- Microsoft HealthVault website
- Developer: Microsoft
- Release: 2007; 19 years ago
- Type: Personal health record
- Website: www.healthvault.com

= Microsoft HealthVault =

Former personal health record by Microsoft

Microsoft HealthVault (2007–2019) was a web-based personal health record created by Microsoft, in October 2007, to store and maintain health and fitness information. This website was for use by both individuals and healthcare professionals, and in June 2010, it expanded its services beyond the United States to include the United Kingdom.
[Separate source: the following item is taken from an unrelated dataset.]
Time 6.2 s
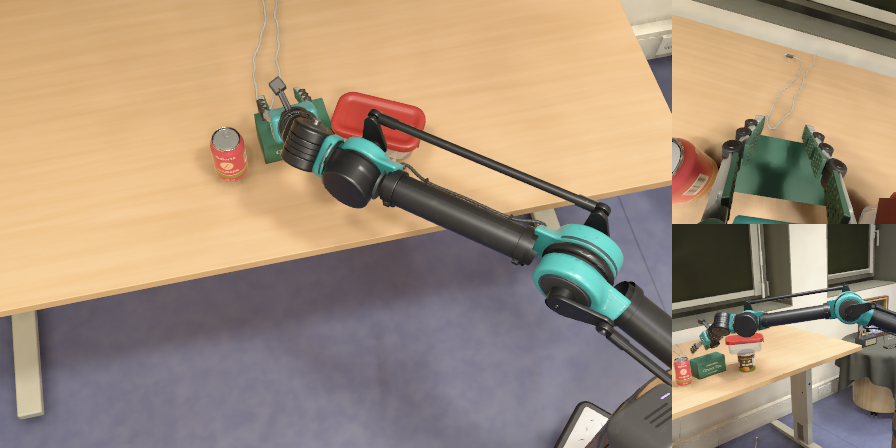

On April 5, 2019, Microsoft announced that effective November 20, 2019, HealthVault would be closed, any data left in user accounts would be deleted, and any apps dependent on HealthVault for data would also stop working.

== Components ==
A HealthVault record stored an individual's health information. Access to a record was through a HealthVault account, which may have been authorized to access records for multiple individuals, e.g., so that a parent could manage records for their children, or a child could access their parent's records to help the parent deal with medical issues. Authorization of the account could initially be performed with the use of a Facebook account, Windows Live ID account, or an account from a limited set of other OpenID providers, but on April 6, 2016, Microsoft announced via email to users that Facebook and OpenID sign-in would not be available after 31 May 2016. After this time, when attempting to log in using these methods, a page indicating they were no longer supported was displayed.

== Authorization ==
An individual interacted with their HealthVault record through either the HealthVault website or, more typically, through an application or device that communicated with the HealthVault platform. When an individual first used a HealthVault application, they were asked to authorize the application to access a specific set of data types, and those data types were the only ones the application could use. An individual could also share either their entire health record or selected data with another interested individual, such as a doctor, relative, etc.

== Devices ==
HealthVault Connection Center allowed health and fitness data to be exchanged between selected devices (such as blood pressure monitors, heart rate watches, and the Withings WiFi bodyscale) into an individual's HealthVault record. It was also usable to find and download drivers for medical devices. Additionally, in 2014, Microsoft introduced the Microsoft Band, a fitness band powered by the Microsoft Health service that supported the Microsoft HealthVault for aggregation and integration of various services, such as MyFitnessPal.

==Medical imaging==
HealthVault supported storage, viewing, uploading, and downloading, by consumers and third parties, of DICOM based medical imaging. Additionally, a plethora of third party HealthVault medical imaging viewers had been released to connect to HealthVault.

== Interoperability ==
HealthVault supported a number of exchange formats, including industry standards such as the Continuity of Care Document and the Continuity of Care Record. Support for industry standards made it possible to integrate with many personal health record solutions.